One of the demos shows them using Claude Code, which is interesting. And the next sections are titled 'Digital Employee' and 'End-to-End Office Automation'. Their ambitions obviously go beyond coding. A sign of things to come...
[-]
- jimmydoe 6 hours ago
  they are going IPO in HKEX in a few weeks. some hype up are necessary, not too far fetched imo, pretty much same as anthropic playbook.
  [-]
  - tw1984 5 hours ago
    anthropic playbook does include the false claim publicly made by its CEO that "in six months AI would be writing 90 percent of code". he made that claim 10 months ago. it is a criminal offence for intentionally misleading investors in many countries.
    MiniMax is like 100x more honest.
stpedgwdgfhgdd 1 hour ago
Internal Server Error
[-]
- 01-_- 1 hour ago
  me too
integricho 3 hours ago
Their site crashes my phone browser while scrolling. Is that the expected quality of output of their product?
[-]
- Tepix 2 hours ago
  Should a website be able to crash a browser?
- jedisct1 1 hour ago
  If a website can crash your browser, the problem is your browser...
sosodev 6 hours ago
I’ve spent a little bit of time testing Minimax M2. It’s quite good given the small size but it did make some odd mistakes and struggle with precise instructions.
[-]
- viraptor 2 hours ago
  This is an announcement for M2.1 not M2. It got a decent bump in agent capabilities.
jdright 9 hours ago
https://www.minimax.io/news/minimax-m21
mr_o47 8 hours ago
I won't say it's same on the level of claude models but it's definitely good at coming up with frontend designs
Invictus0 7 hours ago
How is everyone monitoring the skill/utility of all these different models? I am overwhelmed by how many they are, and the challenge of monitoring their capability across so many different modalities.
[-]
- redman25 6 hours ago
  https://www.swebench.com
  https://swe-rebench.com
  https://livebench.ai/#/
  https://eqbench.com/#
  https://contextarena.ai/?needles=8
  https://metr.org/blog/2025-03-19-measuring-ai-ability-to-com...

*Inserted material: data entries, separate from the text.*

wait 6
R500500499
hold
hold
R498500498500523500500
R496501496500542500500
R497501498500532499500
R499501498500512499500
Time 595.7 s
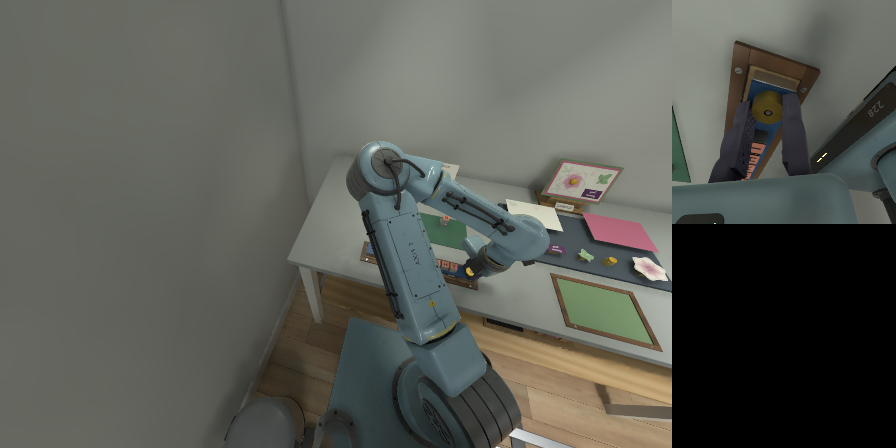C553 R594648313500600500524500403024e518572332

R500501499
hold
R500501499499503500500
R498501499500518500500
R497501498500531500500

  https://artificialanalysis.ai/leaderboards/models
  https://gorilla.cs.berkeley.edu/leaderboard.html
  https://github.com/lechmazur/confabulations
  https://dubesor.de/benchtable
  https://help.kagi.com/kagi/ai/llm-benchmark.html
  https://huggingface.co/spaces/DontPlanToEnd/UGI-Leaderboard
- spoaceman7777 5 hours ago
  This is the best summary, in my opinion. You can also see the individual scores on the benchmarks they use to compute their overall scores.
  It's nice and simple in the overview mode though. Breaks it down into an intelligence ranking, a coding ranking, and an agentic ranking.

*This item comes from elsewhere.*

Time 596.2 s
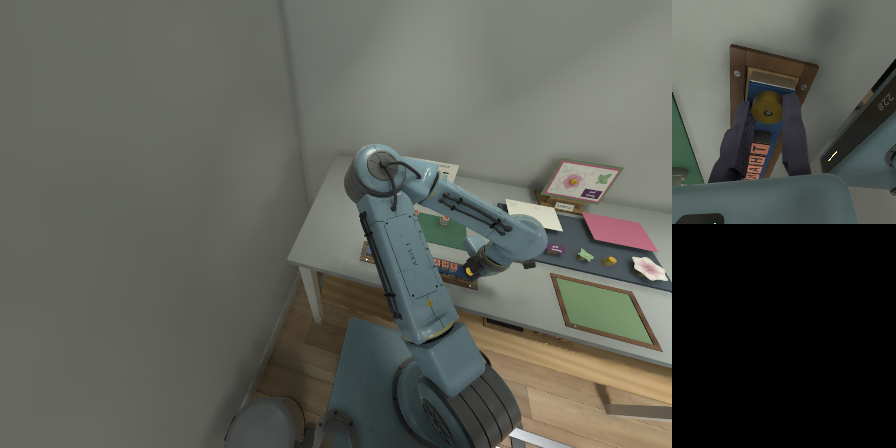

  https://artificialanalysis.ai/
boredemployee 6 hours ago
Internal Server Error
p-e-w 9 hours ago
One of the cited reviews goes:
“We're excited for powerful open-source models like M2.1 […]”

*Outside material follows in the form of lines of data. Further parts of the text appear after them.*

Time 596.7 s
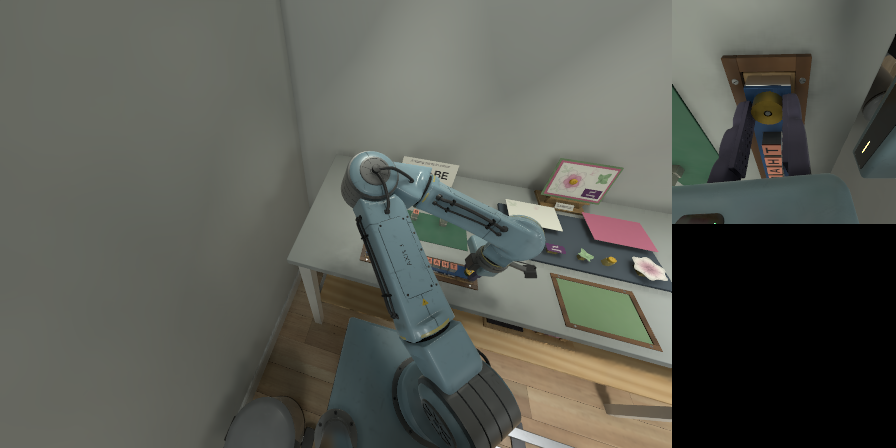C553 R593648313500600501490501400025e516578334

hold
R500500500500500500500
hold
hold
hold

Yet as far as I can tell, this model isn’t open at all. Not even open weights, nevermind open source.
[-]
- NitpickLawyer 2 hours ago
  Repo made public a few minutes ago:
  https://huggingface.co/MiniMaxAI/MiniMax-M2.1
- viraptor 8 hours ago
  It's scheduled for release. They jumped the gun with the news. But at far as we know, it's still coming out, just like M2.
  [-]
  - p-e-w 8 hours ago
    I don’t get it. What’s the holdup? Uploading a model to Hugging Face isn’t exactly difficult.
- bearjaws 8 hours ago
  Yeah I don't see anyway to download this, ollama has it as cloud only.
maximgeorge 3 hours ago
[dead]
Yash16 6 hours ago
[dead]
monster_truck 8 hours ago
That they are still training models against Objective-C is all the proof you need that it will outlive Swift.
When is someone going to vibe code Objective-C 3.0? Borrowing all of the actual good things that have happened since 2.0 is closer than you'd think thanks to LLVM and friends.
[-]
- viraptor 8 hours ago
  Why would they not? Existing objective-c apps will still need updates and various work. Models are still trained on assembler for architectures that don't meaningfully exist today as well.